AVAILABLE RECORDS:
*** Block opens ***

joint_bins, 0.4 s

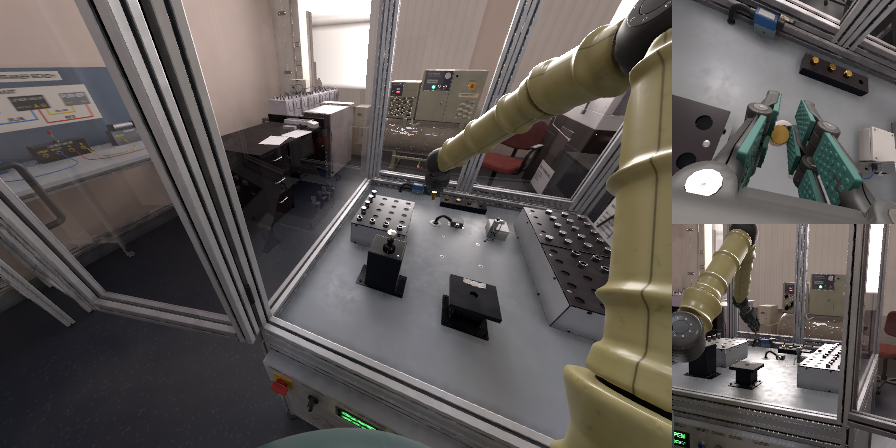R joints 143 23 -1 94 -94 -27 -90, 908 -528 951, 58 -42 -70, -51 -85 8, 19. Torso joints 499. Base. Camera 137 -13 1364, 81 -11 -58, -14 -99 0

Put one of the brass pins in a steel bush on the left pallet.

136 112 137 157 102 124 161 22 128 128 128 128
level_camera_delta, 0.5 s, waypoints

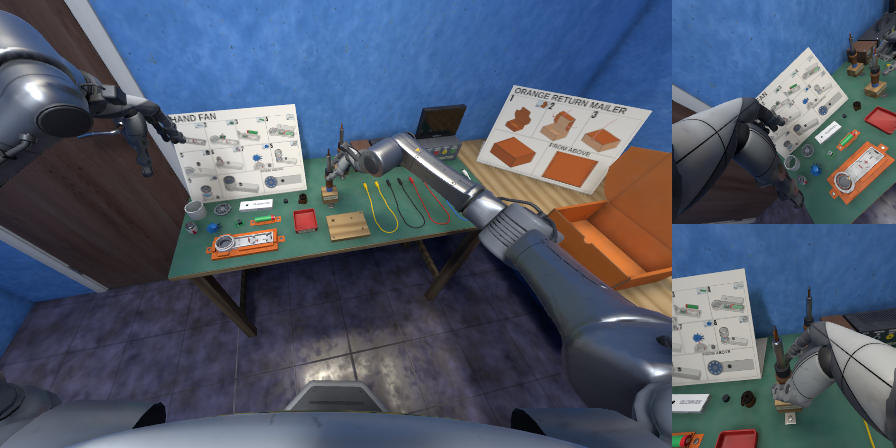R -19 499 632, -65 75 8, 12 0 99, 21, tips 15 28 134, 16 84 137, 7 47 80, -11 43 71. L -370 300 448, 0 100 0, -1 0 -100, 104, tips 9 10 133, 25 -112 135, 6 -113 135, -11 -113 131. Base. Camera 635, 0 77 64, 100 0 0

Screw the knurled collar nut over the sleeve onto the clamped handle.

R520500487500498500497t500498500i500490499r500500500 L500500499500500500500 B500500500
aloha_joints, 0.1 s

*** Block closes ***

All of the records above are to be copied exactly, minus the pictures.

joint_bins, 0.4 s

R joints 143 23 -1 94 -94 -27 -90, 908 -528 951, 58 -42 -70, -51 -85 8, 19. Torso joints 499. Base. Camera 137 -13 1364, 81 -11 -58, -14 -99 0

Put one of the brass pins in a steel bush on the left pallet.

136 112 137 157 102 124 161 22 128 128 128 128
level_camera_delta, 0.5 s, waypoints

R -19 499 632, -65 75 8, 12 0 99, 21, tips 15 28 134, 16 84 137, 7 47 80, -11 43 71. L -370 300 448, 0 100 0, -1 0 -100, 104, tips 9 10 133, 25 -112 135, 6 -113 135, -11 -113 131. Base. Camera 635, 0 77 64, 100 0 0

Screw the knurled collar nut over the sleeve onto the clamped handle.

R520500487500498500497t500498500i500490499r500500500 L500500499500500500500 B500500500
aloha_joints, 0.1 s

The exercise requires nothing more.